La persona al fusionarse con sus pensamientos queda atrapada en ellos y llega a no ser conciente de que está pensando.
Mediante la fusión cognitiva, los pensamientos aparecen como algo importante, como una verdad absoluta que rige la conducta como si de una orden se tratara, dictan a la persona lo que debe hacer o acaparan totalmente su atención.
Mediante la fusión cognitiva la persona pierde el contacto con la experiencia directa (aquello que le llega a través de los sentidos) y queda atrapada en el mundo del lenguaje, en la mente.

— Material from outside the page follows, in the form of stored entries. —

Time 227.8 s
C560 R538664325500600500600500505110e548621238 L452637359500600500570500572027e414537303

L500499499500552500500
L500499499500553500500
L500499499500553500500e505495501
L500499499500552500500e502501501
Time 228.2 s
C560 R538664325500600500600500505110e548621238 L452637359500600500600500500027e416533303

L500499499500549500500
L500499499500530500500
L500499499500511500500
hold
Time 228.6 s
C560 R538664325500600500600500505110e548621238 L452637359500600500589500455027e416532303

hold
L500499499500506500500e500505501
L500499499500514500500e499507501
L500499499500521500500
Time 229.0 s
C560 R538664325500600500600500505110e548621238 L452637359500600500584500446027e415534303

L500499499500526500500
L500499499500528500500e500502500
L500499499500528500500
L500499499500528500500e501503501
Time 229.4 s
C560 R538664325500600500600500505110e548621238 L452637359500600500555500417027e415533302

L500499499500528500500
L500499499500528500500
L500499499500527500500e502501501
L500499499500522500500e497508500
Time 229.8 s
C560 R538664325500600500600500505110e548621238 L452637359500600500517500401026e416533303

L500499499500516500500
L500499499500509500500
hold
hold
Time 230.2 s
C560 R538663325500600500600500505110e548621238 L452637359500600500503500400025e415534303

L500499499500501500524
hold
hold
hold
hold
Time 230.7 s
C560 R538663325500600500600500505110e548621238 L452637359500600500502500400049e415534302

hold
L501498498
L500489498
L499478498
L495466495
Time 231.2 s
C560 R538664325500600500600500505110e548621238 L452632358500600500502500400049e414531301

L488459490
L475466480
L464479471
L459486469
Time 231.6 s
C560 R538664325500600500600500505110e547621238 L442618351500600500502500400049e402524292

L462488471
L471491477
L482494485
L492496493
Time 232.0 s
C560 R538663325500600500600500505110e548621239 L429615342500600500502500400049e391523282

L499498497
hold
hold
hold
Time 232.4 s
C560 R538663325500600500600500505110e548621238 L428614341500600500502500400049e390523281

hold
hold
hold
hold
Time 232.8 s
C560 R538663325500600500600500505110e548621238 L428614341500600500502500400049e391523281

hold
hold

El proceso inverso, la ruptura de la fusión (la defusión, la desliteralización, el distanciamiento) supone dar un paso atrás y contemplar los pensamientos como lo que son: simples palabras o imágenes. Dejan de ser verdades absolutas, pierden importancia, poder e influencia en la conducta.
En ACT, el terapeuta no intenta modificar el contenido de los pensamientos sino la relación que la persona establece con ellos.
Un concepto clave del modelo ACT es el de operabilidad o utilidad. Si una determinada conducta es útil para aportar plenitud y sentido a la vida no es preciso cambiarla, pero, en caso contrario, es preciso considerar otras alternativas más útiles.
Cuando se aplica este concepto a los pensamientos, lo importante no es si se corresponden o no con la verdad, si tenemos o no razón. Lo importante es discernir si resultan útiles o no para guiar la conducta de manera que sirva para crear una vida rica, plena y con sentido; si ayudan a ser la persona que uno quiere ser.